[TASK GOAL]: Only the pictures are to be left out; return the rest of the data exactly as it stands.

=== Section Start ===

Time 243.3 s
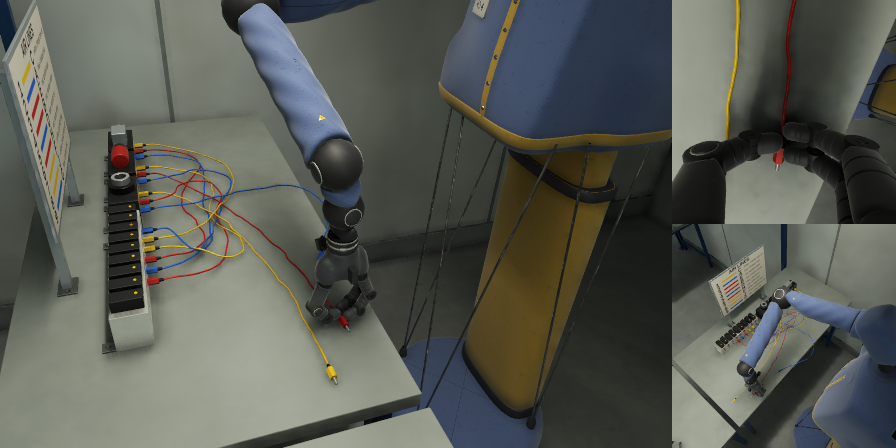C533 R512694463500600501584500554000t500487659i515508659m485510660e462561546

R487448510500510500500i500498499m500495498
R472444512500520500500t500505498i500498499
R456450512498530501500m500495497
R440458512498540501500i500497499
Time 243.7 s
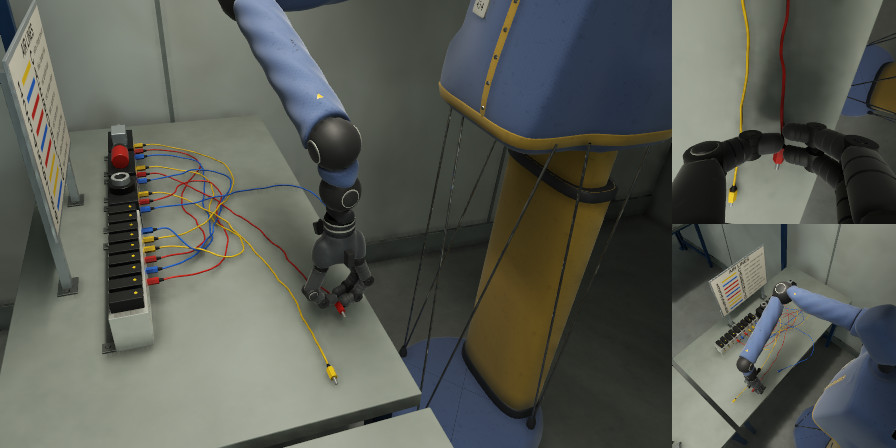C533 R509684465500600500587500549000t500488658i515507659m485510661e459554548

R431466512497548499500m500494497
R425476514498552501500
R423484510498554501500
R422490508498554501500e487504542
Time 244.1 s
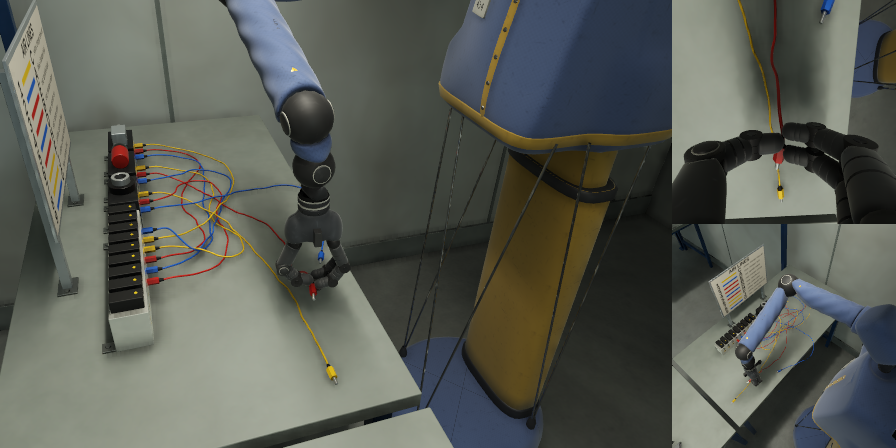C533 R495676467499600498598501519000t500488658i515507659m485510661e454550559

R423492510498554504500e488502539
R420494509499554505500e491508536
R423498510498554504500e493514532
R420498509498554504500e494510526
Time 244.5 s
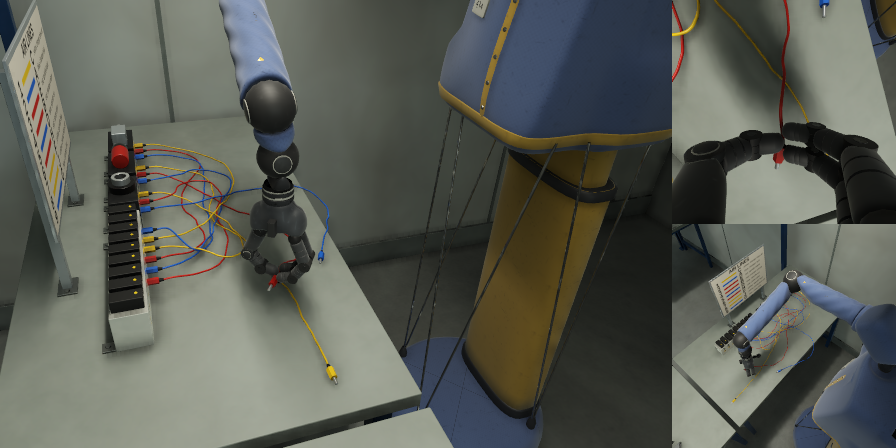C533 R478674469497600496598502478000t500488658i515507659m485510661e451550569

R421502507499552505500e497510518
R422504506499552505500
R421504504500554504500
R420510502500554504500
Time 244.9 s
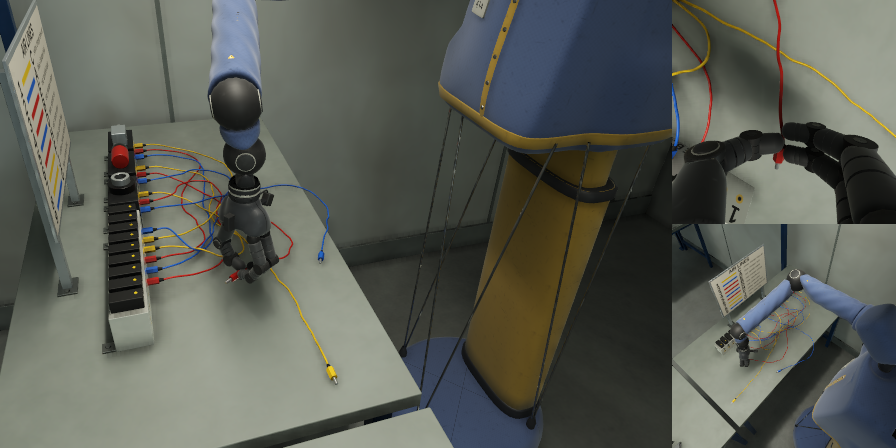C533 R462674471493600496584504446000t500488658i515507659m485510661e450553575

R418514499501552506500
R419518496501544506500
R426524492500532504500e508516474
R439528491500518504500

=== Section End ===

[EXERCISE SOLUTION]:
Time 243.3 s
C533 R512694463500600501584500554000t500487659i515508659m485510660e462561546

R487448510500510500500i500498499m500495498
R472444512500520500500t500505498i500498499
R456450512498530501500m500495497
R440458512498540501500i500497499
Time 243.7 s
C533 R509684465500600500587500549000t500488658i515507659m485510661e459554548

R431466512497548499500m500494497
R425476514498552501500
R423484510498554501500
R422490508498554501500e487504542
Time 244.1 s
C533 R495676467499600498598501519000t500488658i515507659m485510661e454550559

R423492510498554504500e488502539
R420494509499554505500e491508536
R423498510498554504500e493514532
R420498509498554504500e494510526
Time 244.5 s
C533 R478674469497600496598502478000t500488658i515507659m485510661e451550569

R421502507499552505500e497510518
R422504506499552505500
R421504504500554504500
R420510502500554504500
Time 244.9 s
C533 R462674471493600496584504446000t500488658i515507659m485510661e450553575

R418514499501552506500
R419518496501544506500
R426524492500532504500e508516474
R439528491500518504500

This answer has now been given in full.